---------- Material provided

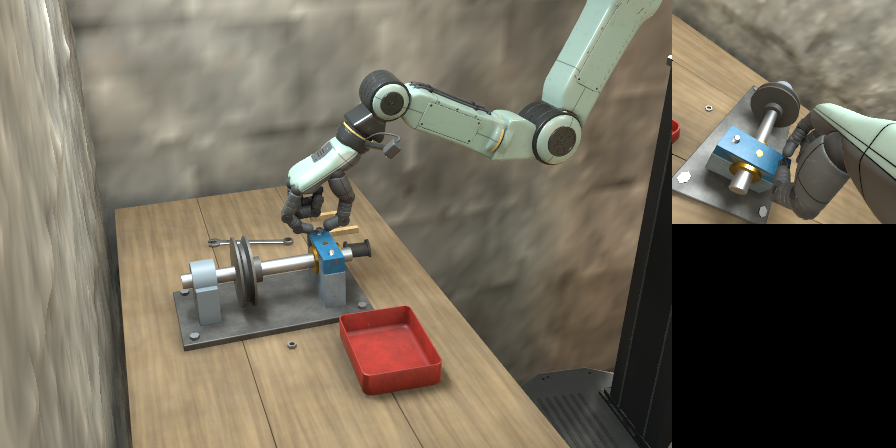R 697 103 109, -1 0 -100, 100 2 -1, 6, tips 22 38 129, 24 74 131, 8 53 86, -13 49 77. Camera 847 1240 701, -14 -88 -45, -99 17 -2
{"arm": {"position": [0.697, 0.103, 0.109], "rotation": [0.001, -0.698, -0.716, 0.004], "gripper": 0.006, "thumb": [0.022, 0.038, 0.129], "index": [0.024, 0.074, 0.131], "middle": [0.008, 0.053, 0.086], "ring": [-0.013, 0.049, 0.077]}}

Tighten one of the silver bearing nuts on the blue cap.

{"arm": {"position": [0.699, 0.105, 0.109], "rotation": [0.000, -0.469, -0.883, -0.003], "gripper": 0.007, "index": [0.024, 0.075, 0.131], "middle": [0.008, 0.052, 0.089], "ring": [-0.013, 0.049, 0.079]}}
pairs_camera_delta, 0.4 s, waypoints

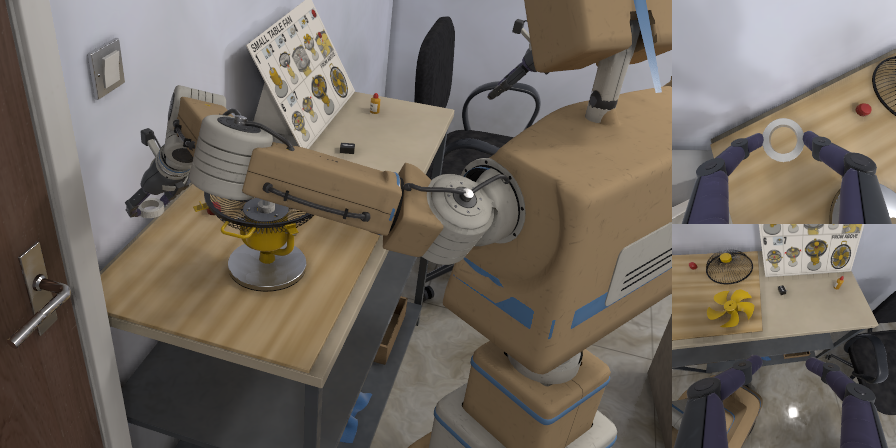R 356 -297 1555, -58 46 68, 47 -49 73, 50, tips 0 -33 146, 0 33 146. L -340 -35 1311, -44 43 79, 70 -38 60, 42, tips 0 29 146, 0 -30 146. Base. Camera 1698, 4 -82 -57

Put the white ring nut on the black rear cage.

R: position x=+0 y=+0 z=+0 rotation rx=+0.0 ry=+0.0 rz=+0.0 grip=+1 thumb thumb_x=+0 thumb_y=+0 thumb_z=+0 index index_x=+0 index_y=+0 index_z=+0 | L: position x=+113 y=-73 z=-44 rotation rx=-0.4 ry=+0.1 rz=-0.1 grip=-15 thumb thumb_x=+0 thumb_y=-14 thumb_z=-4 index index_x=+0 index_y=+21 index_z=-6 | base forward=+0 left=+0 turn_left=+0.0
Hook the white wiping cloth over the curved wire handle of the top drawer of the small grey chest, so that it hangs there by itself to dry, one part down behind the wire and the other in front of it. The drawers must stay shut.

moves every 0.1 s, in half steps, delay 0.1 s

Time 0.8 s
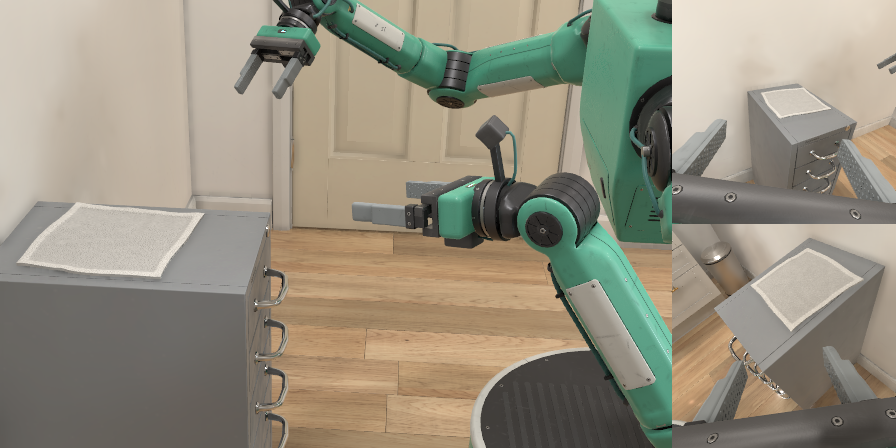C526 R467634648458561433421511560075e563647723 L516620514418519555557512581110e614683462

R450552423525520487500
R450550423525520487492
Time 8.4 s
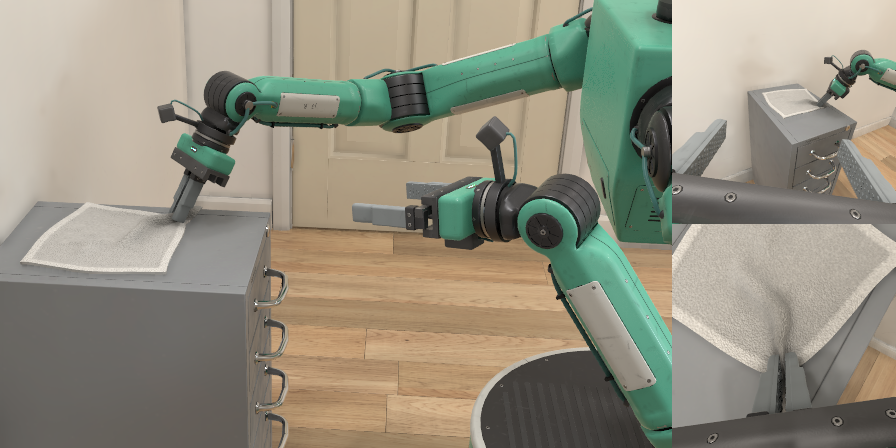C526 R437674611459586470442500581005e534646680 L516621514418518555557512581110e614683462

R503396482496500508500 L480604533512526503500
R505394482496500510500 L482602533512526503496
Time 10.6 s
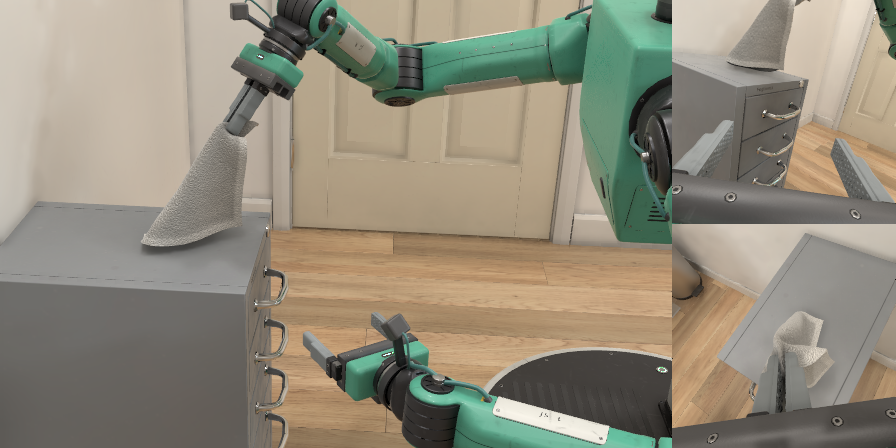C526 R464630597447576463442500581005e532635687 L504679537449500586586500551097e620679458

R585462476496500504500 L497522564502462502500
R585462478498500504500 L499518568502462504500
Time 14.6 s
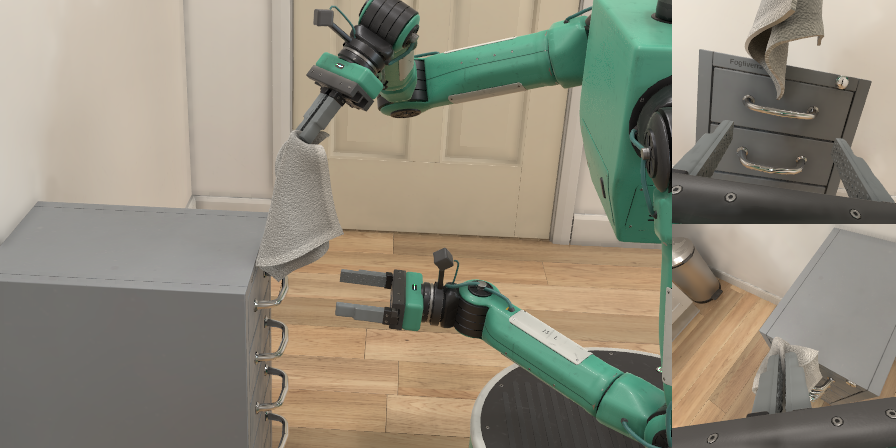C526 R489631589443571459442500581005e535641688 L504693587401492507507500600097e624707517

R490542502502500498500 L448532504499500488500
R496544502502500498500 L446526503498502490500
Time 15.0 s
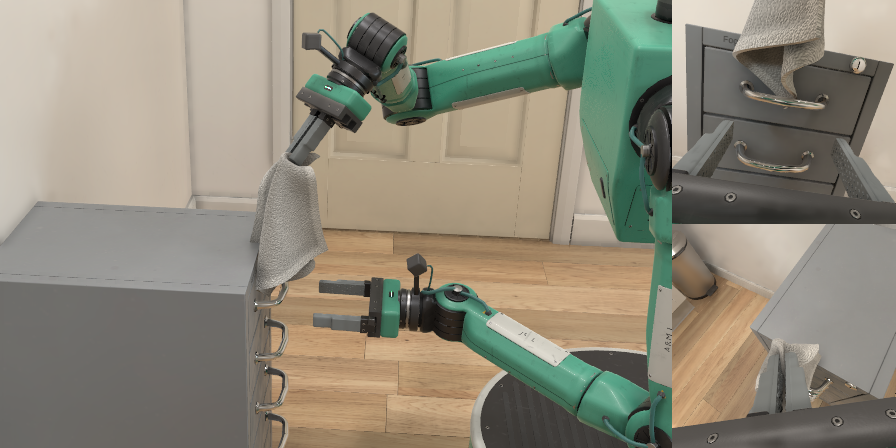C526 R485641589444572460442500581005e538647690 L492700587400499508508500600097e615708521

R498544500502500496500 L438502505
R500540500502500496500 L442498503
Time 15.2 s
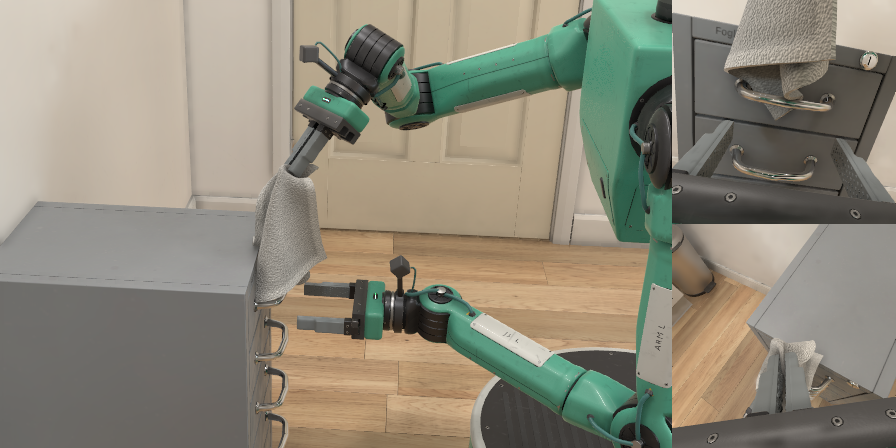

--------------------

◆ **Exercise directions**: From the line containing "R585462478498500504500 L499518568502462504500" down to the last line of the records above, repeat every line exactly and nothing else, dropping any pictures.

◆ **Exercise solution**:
R585462478498500504500 L499518568502462504500
Time 14.6 s
C526 R489631589443571459442500581005e535641688 L504693587401492507507500600097e624707517

R490542502502500498500 L448532504499500488500
R496544502502500498500 L446526503498502490500
Time 15.0 s
C526 R485641589444572460442500581005e538647690 L492700587400499508508500600097e615708521

R498544500502500496500 L438502505
R500540500502500496500 L442498503
Time 15.2 s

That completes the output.